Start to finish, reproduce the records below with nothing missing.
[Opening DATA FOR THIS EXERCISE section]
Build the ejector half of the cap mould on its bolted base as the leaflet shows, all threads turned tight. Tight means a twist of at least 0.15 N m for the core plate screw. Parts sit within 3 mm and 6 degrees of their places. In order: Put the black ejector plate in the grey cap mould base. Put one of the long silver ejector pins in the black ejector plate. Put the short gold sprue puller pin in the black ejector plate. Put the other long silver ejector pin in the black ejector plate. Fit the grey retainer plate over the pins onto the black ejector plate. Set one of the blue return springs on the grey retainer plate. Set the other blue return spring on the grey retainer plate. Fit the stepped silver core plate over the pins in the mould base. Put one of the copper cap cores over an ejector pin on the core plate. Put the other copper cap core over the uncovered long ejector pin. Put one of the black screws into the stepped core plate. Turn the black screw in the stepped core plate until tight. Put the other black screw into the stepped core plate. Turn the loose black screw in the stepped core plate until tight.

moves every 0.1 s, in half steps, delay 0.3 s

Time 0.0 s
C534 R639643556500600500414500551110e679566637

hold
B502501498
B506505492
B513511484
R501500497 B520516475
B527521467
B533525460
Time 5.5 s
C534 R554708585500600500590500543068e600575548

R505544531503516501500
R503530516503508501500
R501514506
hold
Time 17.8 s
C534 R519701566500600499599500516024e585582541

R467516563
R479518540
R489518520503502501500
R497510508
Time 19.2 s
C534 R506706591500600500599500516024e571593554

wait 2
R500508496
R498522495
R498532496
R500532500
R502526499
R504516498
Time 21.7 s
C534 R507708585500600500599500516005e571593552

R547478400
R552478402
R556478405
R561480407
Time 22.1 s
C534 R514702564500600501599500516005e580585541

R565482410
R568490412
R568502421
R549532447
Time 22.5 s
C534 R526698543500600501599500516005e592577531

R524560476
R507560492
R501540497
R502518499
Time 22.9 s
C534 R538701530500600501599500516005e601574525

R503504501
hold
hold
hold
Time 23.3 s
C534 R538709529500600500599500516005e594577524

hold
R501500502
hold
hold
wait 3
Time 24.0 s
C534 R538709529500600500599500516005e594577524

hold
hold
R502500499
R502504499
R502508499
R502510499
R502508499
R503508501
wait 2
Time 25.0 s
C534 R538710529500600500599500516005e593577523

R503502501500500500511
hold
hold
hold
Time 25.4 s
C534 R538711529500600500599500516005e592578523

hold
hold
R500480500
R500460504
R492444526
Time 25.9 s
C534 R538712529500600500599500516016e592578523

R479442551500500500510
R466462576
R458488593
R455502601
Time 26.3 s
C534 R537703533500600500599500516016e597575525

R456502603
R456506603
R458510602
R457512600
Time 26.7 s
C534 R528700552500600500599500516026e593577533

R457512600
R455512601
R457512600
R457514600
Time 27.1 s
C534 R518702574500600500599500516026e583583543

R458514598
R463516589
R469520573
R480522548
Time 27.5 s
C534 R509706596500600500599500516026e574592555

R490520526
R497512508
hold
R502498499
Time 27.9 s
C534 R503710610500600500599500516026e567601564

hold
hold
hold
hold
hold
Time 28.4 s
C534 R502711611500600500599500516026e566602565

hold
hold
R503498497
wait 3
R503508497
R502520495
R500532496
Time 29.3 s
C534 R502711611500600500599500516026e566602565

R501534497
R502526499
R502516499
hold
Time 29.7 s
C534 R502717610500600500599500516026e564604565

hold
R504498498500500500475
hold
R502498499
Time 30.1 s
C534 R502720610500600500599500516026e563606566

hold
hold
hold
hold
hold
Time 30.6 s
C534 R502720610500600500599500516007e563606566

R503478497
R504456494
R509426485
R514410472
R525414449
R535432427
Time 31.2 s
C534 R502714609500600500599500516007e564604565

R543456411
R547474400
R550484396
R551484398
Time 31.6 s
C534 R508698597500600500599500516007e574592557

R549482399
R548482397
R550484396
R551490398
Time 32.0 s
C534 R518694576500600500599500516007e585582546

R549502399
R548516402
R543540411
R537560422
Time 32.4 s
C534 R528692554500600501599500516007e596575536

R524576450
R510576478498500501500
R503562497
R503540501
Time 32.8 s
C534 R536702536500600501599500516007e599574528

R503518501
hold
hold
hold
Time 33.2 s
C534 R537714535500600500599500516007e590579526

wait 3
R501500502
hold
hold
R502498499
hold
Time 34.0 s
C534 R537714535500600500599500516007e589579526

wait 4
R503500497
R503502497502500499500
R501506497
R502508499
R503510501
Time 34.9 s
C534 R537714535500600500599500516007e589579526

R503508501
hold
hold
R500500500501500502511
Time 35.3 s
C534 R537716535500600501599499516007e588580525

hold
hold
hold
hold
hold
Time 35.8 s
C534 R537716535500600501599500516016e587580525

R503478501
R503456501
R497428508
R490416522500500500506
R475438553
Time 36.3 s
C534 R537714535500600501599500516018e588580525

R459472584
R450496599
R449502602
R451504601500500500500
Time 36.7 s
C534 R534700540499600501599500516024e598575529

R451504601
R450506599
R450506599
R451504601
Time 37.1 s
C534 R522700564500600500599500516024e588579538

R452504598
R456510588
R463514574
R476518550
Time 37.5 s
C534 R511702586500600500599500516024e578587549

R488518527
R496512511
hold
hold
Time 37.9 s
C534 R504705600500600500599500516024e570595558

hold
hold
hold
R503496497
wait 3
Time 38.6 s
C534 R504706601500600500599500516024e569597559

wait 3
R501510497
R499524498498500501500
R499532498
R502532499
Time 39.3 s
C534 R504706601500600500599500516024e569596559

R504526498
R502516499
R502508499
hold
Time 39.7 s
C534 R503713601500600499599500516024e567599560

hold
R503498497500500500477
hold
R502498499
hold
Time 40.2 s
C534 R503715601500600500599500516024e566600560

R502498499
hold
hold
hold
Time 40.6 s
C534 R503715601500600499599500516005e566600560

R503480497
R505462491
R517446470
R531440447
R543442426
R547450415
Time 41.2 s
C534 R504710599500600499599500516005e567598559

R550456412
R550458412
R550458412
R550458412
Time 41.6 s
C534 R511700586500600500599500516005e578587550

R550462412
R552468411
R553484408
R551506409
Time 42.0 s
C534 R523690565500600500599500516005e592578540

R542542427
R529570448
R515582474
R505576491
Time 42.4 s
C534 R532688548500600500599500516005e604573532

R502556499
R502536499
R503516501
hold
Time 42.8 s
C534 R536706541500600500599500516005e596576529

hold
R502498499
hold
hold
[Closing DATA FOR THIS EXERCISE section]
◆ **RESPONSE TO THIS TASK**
Build the ejector half of the cap mould on its bolted base as the leaflet shows, all threads turned tight. Tight means a twist of at least 0.15 N m for the core plate screw. Parts sit within 3 mm and 6 degrees of their places. In order: Put the black ejector plate in the grey cap mould base. Put one of the long silver ejector pins in the black ejector plate. Put the short gold sprue puller pin in the black ejector plate. Put the other long silver ejector pin in the black ejector plate. Fit the grey retainer plate over the pins onto the black ejector plate. Set one of the blue return springs on the grey retainer plate. Set the other blue return spring on the grey retainer plate. Fit the stepped silver core plate over the pins in the mould base. Put one of the copper cap cores over an ejector pin on the core plate. Put the other copper cap core over the uncovered long ejector pin. Put one of the black screws into the stepped core plate. Turn the black screw in the stepped core plate until tight. Put the other black screw into the stepped core plate. Turn the loose black screw in the stepped core plate until tight.

moves every 0.1 s, in half steps, delay 0.3 s

Time 0.0 s
C534 R639643556500600500414500551110e679566637

hold
B502501498
B506505492
B513511484
R501500497 B520516475
B527521467
B533525460
Time 5.5 s
C534 R554708585500600500590500543068e600575548

R505544531503516501500
R503530516503508501500
R501514506
hold
Time 17.8 s
C534 R519701566500600499599500516024e585582541

R467516563
R479518540
R489518520503502501500
R497510508
Time 19.2 s
C534 R506706591500600500599500516024e571593554

wait 2
R500508496
R498522495
R498532496
R500532500
R502526499
R504516498
Time 21.7 s
C534 R507708585500600500599500516005e571593552

R547478400
R552478402
R556478405
R561480407
Time 22.1 s
C534 R514702564500600501599500516005e580585541

R565482410
R568490412
R568502421
R549532447
Time 22.5 s
C534 R526698543500600501599500516005e592577531

R524560476
R507560492
R501540497
R502518499
Time 22.9 s
C534 R538701530500600501599500516005e601574525

R503504501
hold
hold
hold
Time 23.3 s
C534 R538709529500600500599500516005e594577524

hold
R501500502
hold
hold
wait 3
Time 24.0 s
C534 R538709529500600500599500516005e594577524

hold
hold
R502500499
R502504499
R502508499
R502510499
R502508499
R503508501
wait 2
Time 25.0 s
C534 R538710529500600500599500516005e593577523

R503502501500500500511
hold
hold
hold
Time 25.4 s
C534 R538711529500600500599500516005e592578523

hold
hold
R500480500
R500460504
R492444526
Time 25.9 s
C534 R538712529500600500599500516016e592578523

R479442551500500500510
R466462576
R458488593
R455502601
Time 26.3 s
C534 R537703533500600500599500516016e597575525

R456502603
R456506603
R458510602
R457512600
Time 26.7 s
C534 R528700552500600500599500516026e593577533

R457512600
R455512601
R457512600
R457514600
Time 27.1 s
C534 R518702574500600500599500516026e583583543

R458514598
R463516589
R469520573
R480522548
Time 27.5 s
C534 R509706596500600500599500516026e574592555

R490520526
R497512508
hold
R502498499
Time 27.9 s
C534 R503710610500600500599500516026e567601564

hold
hold
hold
hold
hold
Time 28.4 s
C534 R502711611500600500599500516026e566602565

hold
hold
R503498497
wait 3
R503508497
R502520495
R500532496
Time 29.3 s
C534 R502711611500600500599500516026e566602565

R501534497
R502526499
R502516499
hold
Time 29.7 s
C534 R502717610500600500599500516026e564604565

hold
R504498498500500500475
hold
R502498499
Time 30.1 s
C534 R502720610500600500599500516026e563606566

hold
hold
hold
hold
hold
Time 30.6 s
C534 R502720610500600500599500516007e563606566

R503478497
R504456494
R509426485
R514410472
R525414449
R535432427
Time 31.2 s
C534 R502714609500600500599500516007e564604565

R543456411
R547474400
R550484396
R551484398
Time 31.6 s
C534 R508698597500600500599500516007e574592557

R549482399
R548482397
R550484396
R551490398
Time 32.0 s
C534 R518694576500600500599500516007e585582546

R549502399
R548516402
R543540411
R537560422
Time 32.4 s
C534 R528692554500600501599500516007e596575536

R524576450
R510576478498500501500
R503562497
R503540501
Time 32.8 s
C534 R536702536500600501599500516007e599574528

R503518501
hold
hold
hold
Time 33.2 s
C534 R537714535500600500599500516007e590579526

wait 3
R501500502
hold
hold
R502498499
hold
Time 34.0 s
C534 R537714535500600500599500516007e589579526

wait 4
R503500497
R503502497502500499500
R501506497
R502508499
R503510501
Time 34.9 s
C534 R537714535500600500599500516007e589579526

R503508501
hold
hold
R500500500501500502511
Time 35.3 s
C534 R537716535500600501599499516007e588580525

hold
hold
hold
hold
hold
Time 35.8 s
C534 R537716535500600501599500516016e587580525

R503478501
R503456501
R497428508
R490416522500500500506
R475438553
Time 36.3 s
C534 R537714535500600501599500516018e588580525

R459472584
R450496599
R449502602
R451504601500500500500
Time 36.7 s
C534 R534700540499600501599500516024e598575529

R451504601
R450506599
R450506599
R451504601
Time 37.1 s
C534 R522700564500600500599500516024e588579538

R452504598
R456510588
R463514574
R476518550
Time 37.5 s
C534 R511702586500600500599500516024e578587549

R488518527
R496512511
hold
hold
Time 37.9 s
C534 R504705600500600500599500516024e570595558

hold
hold
hold
R503496497
wait 3
Time 38.6 s
C534 R504706601500600500599500516024e569597559

wait 3
R501510497
R499524498498500501500
R499532498
R502532499
Time 39.3 s
C534 R504706601500600500599500516024e569596559

R504526498
R502516499
R502508499
hold
Time 39.7 s
C534 R503713601500600499599500516024e567599560

hold
R503498497500500500477
hold
R502498499
hold
Time 40.2 s
C534 R503715601500600500599500516024e566600560

R502498499
hold
hold
hold
Time 40.6 s
C534 R503715601500600499599500516005e566600560

R503480497
R505462491
R517446470
R531440447
R543442426
R547450415
Time 41.2 s
C534 R504710599500600499599500516005e567598559

R550456412
R550458412
R550458412
R550458412
Time 41.6 s
C534 R511700586500600500599500516005e578587550

R550462412
R552468411
R553484408
R551506409
Time 42.0 s
C534 R523690565500600500599500516005e592578540

R542542427
R529570448
R515582474
R505576491
Time 42.4 s
C534 R532688548500600500599500516005e604573532

R502556499
R502536499
R503516501
hold
Time 42.8 s
C534 R536706541500600500599500516005e596576529

hold
R502498499
hold
hold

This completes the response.